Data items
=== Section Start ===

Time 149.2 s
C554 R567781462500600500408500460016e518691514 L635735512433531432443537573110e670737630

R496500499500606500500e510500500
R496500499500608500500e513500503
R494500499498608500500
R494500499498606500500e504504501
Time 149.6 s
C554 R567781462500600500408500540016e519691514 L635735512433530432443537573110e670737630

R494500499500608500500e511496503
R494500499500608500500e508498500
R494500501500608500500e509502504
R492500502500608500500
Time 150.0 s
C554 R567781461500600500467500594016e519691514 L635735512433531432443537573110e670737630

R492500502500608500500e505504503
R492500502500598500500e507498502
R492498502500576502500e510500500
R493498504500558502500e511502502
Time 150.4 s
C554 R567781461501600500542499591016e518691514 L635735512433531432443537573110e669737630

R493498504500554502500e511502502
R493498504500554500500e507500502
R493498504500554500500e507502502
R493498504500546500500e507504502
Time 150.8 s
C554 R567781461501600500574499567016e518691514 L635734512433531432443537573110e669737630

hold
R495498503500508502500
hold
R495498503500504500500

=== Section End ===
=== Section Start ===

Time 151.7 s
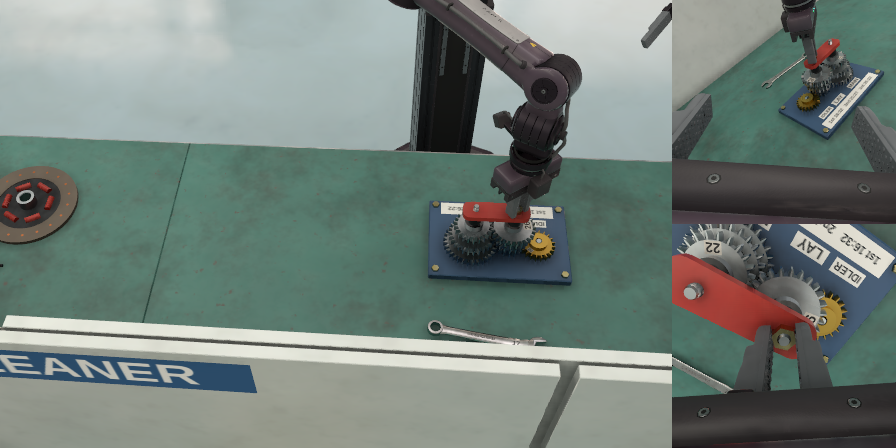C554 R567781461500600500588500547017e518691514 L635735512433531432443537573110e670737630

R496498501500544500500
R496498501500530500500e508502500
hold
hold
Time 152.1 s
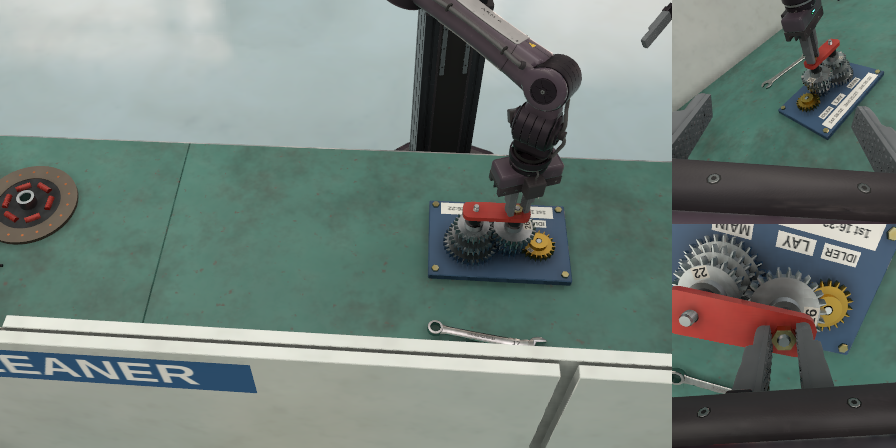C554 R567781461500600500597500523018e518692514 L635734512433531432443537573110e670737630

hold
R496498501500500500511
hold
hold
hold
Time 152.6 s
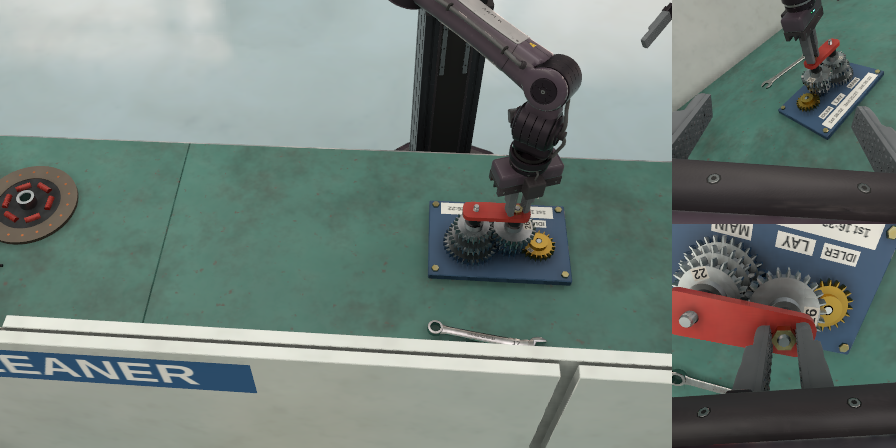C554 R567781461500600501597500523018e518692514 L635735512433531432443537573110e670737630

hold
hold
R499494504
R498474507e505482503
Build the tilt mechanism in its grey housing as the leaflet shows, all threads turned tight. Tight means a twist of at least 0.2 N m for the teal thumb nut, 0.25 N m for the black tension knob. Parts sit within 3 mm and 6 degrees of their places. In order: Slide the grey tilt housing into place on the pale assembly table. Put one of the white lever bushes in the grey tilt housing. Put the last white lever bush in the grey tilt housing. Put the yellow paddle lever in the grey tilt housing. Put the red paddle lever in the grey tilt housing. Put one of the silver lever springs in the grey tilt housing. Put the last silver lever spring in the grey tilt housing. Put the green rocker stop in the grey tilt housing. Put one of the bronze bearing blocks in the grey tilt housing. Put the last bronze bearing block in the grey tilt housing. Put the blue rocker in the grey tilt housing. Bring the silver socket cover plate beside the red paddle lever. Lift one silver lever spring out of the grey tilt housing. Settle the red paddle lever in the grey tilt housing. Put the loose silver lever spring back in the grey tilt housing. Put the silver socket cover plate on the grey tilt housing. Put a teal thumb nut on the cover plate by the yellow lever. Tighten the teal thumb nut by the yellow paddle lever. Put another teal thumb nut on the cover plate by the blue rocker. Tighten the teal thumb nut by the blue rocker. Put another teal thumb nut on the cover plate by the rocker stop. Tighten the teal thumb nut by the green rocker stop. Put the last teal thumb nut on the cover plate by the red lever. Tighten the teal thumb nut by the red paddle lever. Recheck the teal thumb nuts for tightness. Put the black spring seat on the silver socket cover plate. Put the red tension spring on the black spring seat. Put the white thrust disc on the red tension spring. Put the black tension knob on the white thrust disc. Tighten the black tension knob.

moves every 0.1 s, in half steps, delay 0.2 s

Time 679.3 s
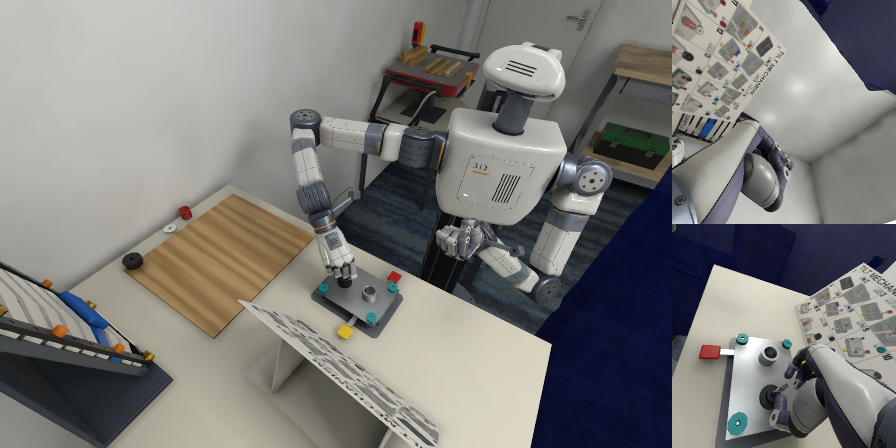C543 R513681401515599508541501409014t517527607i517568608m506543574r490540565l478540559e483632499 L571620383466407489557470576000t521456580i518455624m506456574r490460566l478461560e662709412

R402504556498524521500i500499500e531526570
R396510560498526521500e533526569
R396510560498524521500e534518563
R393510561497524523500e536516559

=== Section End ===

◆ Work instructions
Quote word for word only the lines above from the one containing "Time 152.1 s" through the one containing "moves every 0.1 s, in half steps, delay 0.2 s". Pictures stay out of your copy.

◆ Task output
Time 152.1 s
C554 R567781461500600500597500523018e518692514 L635734512433531432443537573110e670737630

hold
R496498501500500500511
hold
hold
hold
Time 152.6 s
C554 R567781461500600501597500523018e518692514 L635735512433531432443537573110e670737630

hold
hold
R499494504
R498474507e505482503
Build the tilt mechanism in its grey housing as the leaflet shows, all threads turned tight. Tight means a twist of at least 0.2 N m for the teal thumb nut, 0.25 N m for the black tension knob. Parts sit within 3 mm and 6 degrees of their places. In order: Slide the grey tilt housing into place on the pale assembly table. Put one of the white lever bushes in the grey tilt housing. Put the last white lever bush in the grey tilt housing. Put the yellow paddle lever in the grey tilt housing. Put the red paddle lever in the grey tilt housing. Put one of the silver lever springs in the grey tilt housing. Put the last silver lever spring in the grey tilt housing. Put the green rocker stop in the grey tilt housing. Put one of the bronze bearing blocks in the grey tilt housing. Put the last bronze bearing block in the grey tilt housing. Put the blue rocker in the grey tilt housing. Bring the silver socket cover plate beside the red paddle lever. Lift one silver lever spring out of the grey tilt housing. Settle the red paddle lever in the grey tilt housing. Put the loose silver lever spring back in the grey tilt housing. Put the silver socket cover plate on the grey tilt housing. Put a teal thumb nut on the cover plate by the yellow lever. Tighten the teal thumb nut by the yellow paddle lever. Put another teal thumb nut on the cover plate by the blue rocker. Tighten the teal thumb nut by the blue rocker. Put another teal thumb nut on the cover plate by the rocker stop. Tighten the teal thumb nut by the green rocker stop. Put the last teal thumb nut on the cover plate by the red lever. Tighten the teal thumb nut by the red paddle lever. Recheck the teal thumb nuts for tightness. Put the black spring seat on the silver socket cover plate. Put the red tension spring on the black spring seat. Put the white thrust disc on the red tension spring. Put the black tension knob on the white thrust disc. Tighten the black tension knob.

moves every 0.1 s, in half steps, delay 0.2 s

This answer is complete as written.